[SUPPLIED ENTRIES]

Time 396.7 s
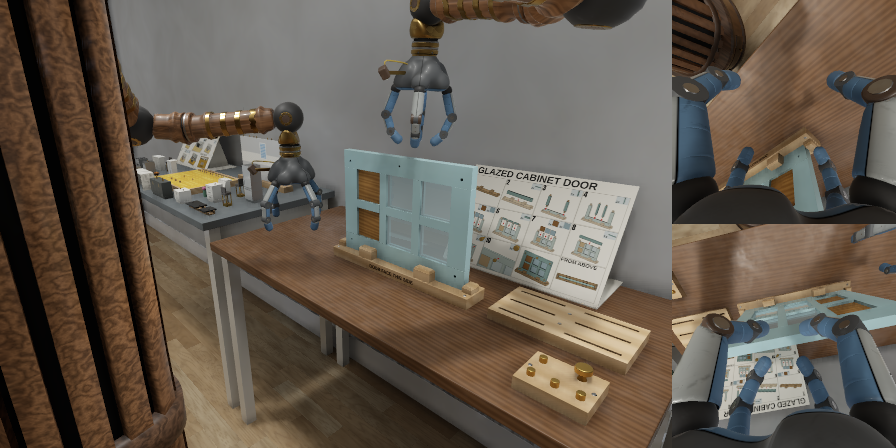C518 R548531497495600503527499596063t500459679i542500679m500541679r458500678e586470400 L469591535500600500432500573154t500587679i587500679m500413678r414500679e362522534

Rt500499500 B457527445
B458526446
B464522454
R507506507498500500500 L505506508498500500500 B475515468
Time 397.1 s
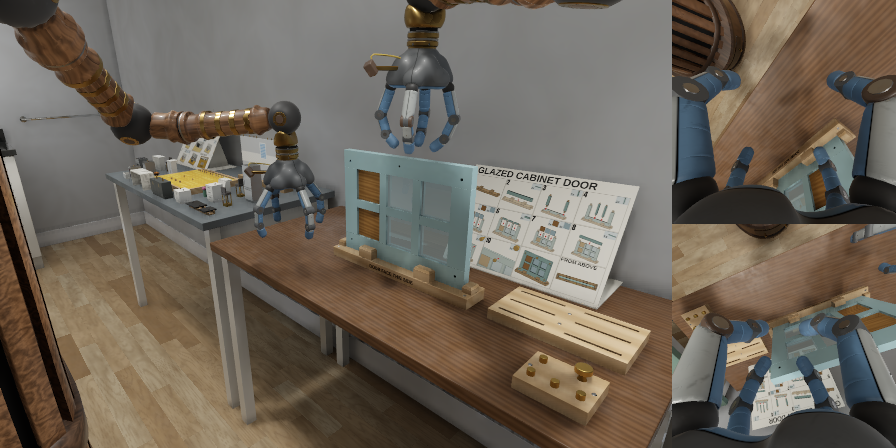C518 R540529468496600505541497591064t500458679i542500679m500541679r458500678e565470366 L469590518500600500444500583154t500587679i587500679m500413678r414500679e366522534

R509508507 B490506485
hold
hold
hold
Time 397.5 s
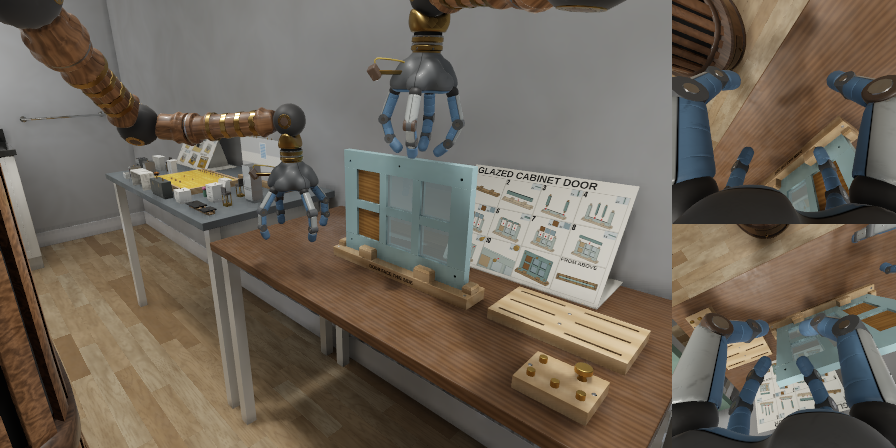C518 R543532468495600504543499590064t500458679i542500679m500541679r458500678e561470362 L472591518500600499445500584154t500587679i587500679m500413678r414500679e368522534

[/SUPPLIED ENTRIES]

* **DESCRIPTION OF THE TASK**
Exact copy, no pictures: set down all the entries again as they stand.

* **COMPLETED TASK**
Time 396.7 s
C518 R548531497495600503527499596063t500459679i542500679m500541679r458500678e586470400 L469591535500600500432500573154t500587679i587500679m500413678r414500679e362522534

Rt500499500 B457527445
B458526446
B464522454
R507506507498500500500 L505506508498500500500 B475515468
Time 397.1 s
C518 R540529468496600505541497591064t500458679i542500679m500541679r458500678e565470366 L469590518500600500444500583154t500587679i587500679m500413678r414500679e366522534

R509508507 B490506485
hold
hold
hold
Time 397.5 s
C518 R543532468495600504543499590064t500458679i542500679m500541679r458500678e561470362 L472591518500600499445500584154t500587679i587500679m500413678r414500679e368522534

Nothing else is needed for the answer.